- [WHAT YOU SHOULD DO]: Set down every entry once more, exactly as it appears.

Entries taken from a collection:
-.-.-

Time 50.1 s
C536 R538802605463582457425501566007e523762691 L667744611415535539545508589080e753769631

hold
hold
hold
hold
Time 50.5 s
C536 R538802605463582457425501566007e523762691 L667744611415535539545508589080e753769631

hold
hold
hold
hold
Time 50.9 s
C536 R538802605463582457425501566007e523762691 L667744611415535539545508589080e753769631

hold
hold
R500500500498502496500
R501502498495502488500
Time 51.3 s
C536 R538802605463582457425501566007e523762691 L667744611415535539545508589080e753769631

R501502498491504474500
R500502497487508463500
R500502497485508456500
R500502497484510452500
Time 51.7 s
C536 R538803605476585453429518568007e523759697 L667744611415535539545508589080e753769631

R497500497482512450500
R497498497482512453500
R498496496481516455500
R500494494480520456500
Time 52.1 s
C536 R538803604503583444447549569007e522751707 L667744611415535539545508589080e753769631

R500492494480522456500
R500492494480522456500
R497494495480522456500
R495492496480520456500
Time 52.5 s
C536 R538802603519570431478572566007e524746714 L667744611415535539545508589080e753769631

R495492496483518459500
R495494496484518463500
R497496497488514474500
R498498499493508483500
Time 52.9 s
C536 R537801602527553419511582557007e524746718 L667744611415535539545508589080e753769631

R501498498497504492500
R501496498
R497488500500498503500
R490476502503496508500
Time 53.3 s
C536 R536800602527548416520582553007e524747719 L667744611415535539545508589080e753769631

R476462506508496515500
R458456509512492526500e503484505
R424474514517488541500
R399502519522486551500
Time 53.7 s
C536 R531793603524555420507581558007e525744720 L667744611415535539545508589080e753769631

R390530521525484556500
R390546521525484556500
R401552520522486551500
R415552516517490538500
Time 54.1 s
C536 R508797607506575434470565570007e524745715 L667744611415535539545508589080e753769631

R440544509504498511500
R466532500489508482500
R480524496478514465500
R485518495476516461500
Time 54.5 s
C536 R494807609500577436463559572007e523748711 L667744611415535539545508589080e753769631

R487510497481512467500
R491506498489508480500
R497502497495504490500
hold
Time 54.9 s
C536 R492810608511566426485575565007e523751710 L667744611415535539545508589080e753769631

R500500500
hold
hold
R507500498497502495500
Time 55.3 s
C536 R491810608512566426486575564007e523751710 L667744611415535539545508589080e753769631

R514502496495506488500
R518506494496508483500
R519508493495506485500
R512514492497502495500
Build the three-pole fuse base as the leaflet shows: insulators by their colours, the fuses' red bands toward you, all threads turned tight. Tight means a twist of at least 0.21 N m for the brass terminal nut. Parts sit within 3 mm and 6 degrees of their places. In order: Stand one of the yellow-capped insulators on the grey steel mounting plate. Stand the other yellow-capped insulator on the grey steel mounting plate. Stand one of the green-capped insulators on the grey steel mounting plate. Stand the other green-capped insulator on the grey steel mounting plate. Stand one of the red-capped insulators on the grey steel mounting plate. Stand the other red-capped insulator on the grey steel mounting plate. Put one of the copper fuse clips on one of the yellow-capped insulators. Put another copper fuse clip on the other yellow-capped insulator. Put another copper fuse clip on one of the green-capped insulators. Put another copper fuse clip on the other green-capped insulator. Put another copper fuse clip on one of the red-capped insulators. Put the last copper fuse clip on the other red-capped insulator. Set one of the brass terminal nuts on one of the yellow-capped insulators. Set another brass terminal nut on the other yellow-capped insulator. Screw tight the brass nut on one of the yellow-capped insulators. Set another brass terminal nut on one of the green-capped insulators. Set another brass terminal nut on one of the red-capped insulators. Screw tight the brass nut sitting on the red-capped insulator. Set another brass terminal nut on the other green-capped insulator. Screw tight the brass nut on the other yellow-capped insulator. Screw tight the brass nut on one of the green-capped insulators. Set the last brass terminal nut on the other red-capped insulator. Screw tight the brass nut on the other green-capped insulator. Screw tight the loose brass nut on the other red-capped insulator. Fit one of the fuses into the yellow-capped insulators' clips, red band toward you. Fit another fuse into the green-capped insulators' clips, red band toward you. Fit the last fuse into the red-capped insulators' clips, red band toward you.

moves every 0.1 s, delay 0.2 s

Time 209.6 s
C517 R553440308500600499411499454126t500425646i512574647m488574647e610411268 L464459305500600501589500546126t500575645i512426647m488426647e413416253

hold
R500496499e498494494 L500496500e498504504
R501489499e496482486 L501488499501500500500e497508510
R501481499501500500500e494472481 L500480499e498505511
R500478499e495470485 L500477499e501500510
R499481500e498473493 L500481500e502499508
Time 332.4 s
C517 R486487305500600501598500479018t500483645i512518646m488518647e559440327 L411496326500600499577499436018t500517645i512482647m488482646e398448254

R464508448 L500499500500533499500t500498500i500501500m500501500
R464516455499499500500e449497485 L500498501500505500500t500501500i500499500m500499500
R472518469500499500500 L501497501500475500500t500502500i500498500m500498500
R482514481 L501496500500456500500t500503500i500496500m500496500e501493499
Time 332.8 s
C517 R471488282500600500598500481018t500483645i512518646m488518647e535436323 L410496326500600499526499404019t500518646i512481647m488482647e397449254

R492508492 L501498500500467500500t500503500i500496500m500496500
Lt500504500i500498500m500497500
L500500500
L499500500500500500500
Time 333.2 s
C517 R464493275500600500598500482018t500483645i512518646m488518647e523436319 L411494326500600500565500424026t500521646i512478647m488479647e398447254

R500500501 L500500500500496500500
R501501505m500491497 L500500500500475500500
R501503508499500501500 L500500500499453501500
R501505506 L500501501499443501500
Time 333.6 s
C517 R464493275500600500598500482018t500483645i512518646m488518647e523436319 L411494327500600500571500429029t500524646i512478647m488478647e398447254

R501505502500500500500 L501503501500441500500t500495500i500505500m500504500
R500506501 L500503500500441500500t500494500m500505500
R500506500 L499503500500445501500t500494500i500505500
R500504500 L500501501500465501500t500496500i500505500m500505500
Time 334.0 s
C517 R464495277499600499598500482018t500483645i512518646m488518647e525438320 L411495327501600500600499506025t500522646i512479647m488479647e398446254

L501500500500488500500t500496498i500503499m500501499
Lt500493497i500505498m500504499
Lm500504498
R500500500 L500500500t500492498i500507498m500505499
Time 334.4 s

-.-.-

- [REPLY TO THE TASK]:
Time 50.1 s
C536 R538802605463582457425501566007e523762691 L667744611415535539545508589080e753769631

hold
hold
hold
hold
Time 50.5 s
C536 R538802605463582457425501566007e523762691 L667744611415535539545508589080e753769631

hold
hold
hold
hold
Time 50.9 s
C536 R538802605463582457425501566007e523762691 L667744611415535539545508589080e753769631

hold
hold
R500500500498502496500
R501502498495502488500
Time 51.3 s
C536 R538802605463582457425501566007e523762691 L667744611415535539545508589080e753769631

R501502498491504474500
R500502497487508463500
R500502497485508456500
R500502497484510452500
Time 51.7 s
C536 R538803605476585453429518568007e523759697 L667744611415535539545508589080e753769631

R497500497482512450500
R497498497482512453500
R498496496481516455500
R500494494480520456500
Time 52.1 s
C536 R538803604503583444447549569007e522751707 L667744611415535539545508589080e753769631

R500492494480522456500
R500492494480522456500
R497494495480522456500
R495492496480520456500
Time 52.5 s
C536 R538802603519570431478572566007e524746714 L667744611415535539545508589080e753769631

R495492496483518459500
R495494496484518463500
R497496497488514474500
R498498499493508483500
Time 52.9 s
C536 R537801602527553419511582557007e524746718 L667744611415535539545508589080e753769631

R501498498497504492500
R501496498
R497488500500498503500
R490476502503496508500
Time 53.3 s
C536 R536800602527548416520582553007e524747719 L667744611415535539545508589080e753769631

R476462506508496515500
R458456509512492526500e503484505
R424474514517488541500
R399502519522486551500
Time 53.7 s
C536 R531793603524555420507581558007e525744720 L667744611415535539545508589080e753769631

R390530521525484556500
R390546521525484556500
R401552520522486551500
R415552516517490538500
Time 54.1 s
C536 R508797607506575434470565570007e524745715 L667744611415535539545508589080e753769631

R440544509504498511500
R466532500489508482500
R480524496478514465500
R485518495476516461500
Time 54.5 s
C536 R494807609500577436463559572007e523748711 L667744611415535539545508589080e753769631

R487510497481512467500
R491506498489508480500
R497502497495504490500
hold
Time 54.9 s
C536 R492810608511566426485575565007e523751710 L667744611415535539545508589080e753769631

R500500500
hold
hold
R507500498497502495500
Time 55.3 s
C536 R491810608512566426486575564007e523751710 L667744611415535539545508589080e753769631

R514502496495506488500
R518506494496508483500
R519508493495506485500
R512514492497502495500
Build the three-pole fuse base as the leaflet shows: insulators by their colours, the fuses' red bands toward you, all threads turned tight. Tight means a twist of at least 0.21 N m for the brass terminal nut. Parts sit within 3 mm and 6 degrees of their places. In order: Stand one of the yellow-capped insulators on the grey steel mounting plate. Stand the other yellow-capped insulator on the grey steel mounting plate. Stand one of the green-capped insulators on the grey steel mounting plate. Stand the other green-capped insulator on the grey steel mounting plate. Stand one of the red-capped insulators on the grey steel mounting plate. Stand the other red-capped insulator on the grey steel mounting plate. Put one of the copper fuse clips on one of the yellow-capped insulators. Put another copper fuse clip on the other yellow-capped insulator. Put another copper fuse clip on one of the green-capped insulators. Put another copper fuse clip on the other green-capped insulator. Put another copper fuse clip on one of the red-capped insulators. Put the last copper fuse clip on the other red-capped insulator. Set one of the brass terminal nuts on one of the yellow-capped insulators. Set another brass terminal nut on the other yellow-capped insulator. Screw tight the brass nut on one of the yellow-capped insulators. Set another brass terminal nut on one of the green-capped insulators. Set another brass terminal nut on one of the red-capped insulators. Screw tight the brass nut sitting on the red-capped insulator. Set another brass terminal nut on the other green-capped insulator. Screw tight the brass nut on the other yellow-capped insulator. Screw tight the brass nut on one of the green-capped insulators. Set the last brass terminal nut on the other red-capped insulator. Screw tight the brass nut on the other green-capped insulator. Screw tight the loose brass nut on the other red-capped insulator. Fit one of the fuses into the yellow-capped insulators' clips, red band toward you. Fit another fuse into the green-capped insulators' clips, red band toward you. Fit the last fuse into the red-capped insulators' clips, red band toward you.

moves every 0.1 s, delay 0.2 s

Time 209.6 s
C517 R553440308500600499411499454126t500425646i512574647m488574647e610411268 L464459305500600501589500546126t500575645i512426647m488426647e413416253

hold
R500496499e498494494 L500496500e498504504
R501489499e496482486 L501488499501500500500e497508510
R501481499501500500500e494472481 L500480499e498505511
R500478499e495470485 L500477499e501500510
R499481500e498473493 L500481500e502499508
Time 332.4 s
C517 R486487305500600501598500479018t500483645i512518646m488518647e559440327 L411496326500600499577499436018t500517645i512482647m488482646e398448254

R464508448 L500499500500533499500t500498500i500501500m500501500
R464516455499499500500e449497485 L500498501500505500500t500501500i500499500m500499500
R472518469500499500500 L501497501500475500500t500502500i500498500m500498500
R482514481 L501496500500456500500t500503500i500496500m500496500e501493499
Time 332.8 s
C517 R471488282500600500598500481018t500483645i512518646m488518647e535436323 L410496326500600499526499404019t500518646i512481647m488482647e397449254

R492508492 L501498500500467500500t500503500i500496500m500496500
Lt500504500i500498500m500497500
L500500500
L499500500500500500500
Time 333.2 s
C517 R464493275500600500598500482018t500483645i512518646m488518647e523436319 L411494326500600500565500424026t500521646i512478647m488479647e398447254

R500500501 L500500500500496500500
R501501505m500491497 L500500500500475500500
R501503508499500501500 L500500500499453501500
R501505506 L500501501499443501500
Time 333.6 s
C517 R464493275500600500598500482018t500483645i512518646m488518647e523436319 L411494327500600500571500429029t500524646i512478647m488478647e398447254

R501505502500500500500 L501503501500441500500t500495500i500505500m500504500
R500506501 L500503500500441500500t500494500m500505500
R500506500 L499503500500445501500t500494500i500505500
R500504500 L500501501500465501500t500496500i500505500m500505500
Time 334.0 s
C517 R464495277499600499598500482018t500483645i512518646m488518647e525438320 L411495327501600500600499506025t500522646i512479647m488479647e398446254

L501500500500488500500t500496498i500503499m500501499
Lt500493497i500505498m500504499
Lm500504498
R500500500 L500500500t500492498i500507498m500505499
Time 334.4 s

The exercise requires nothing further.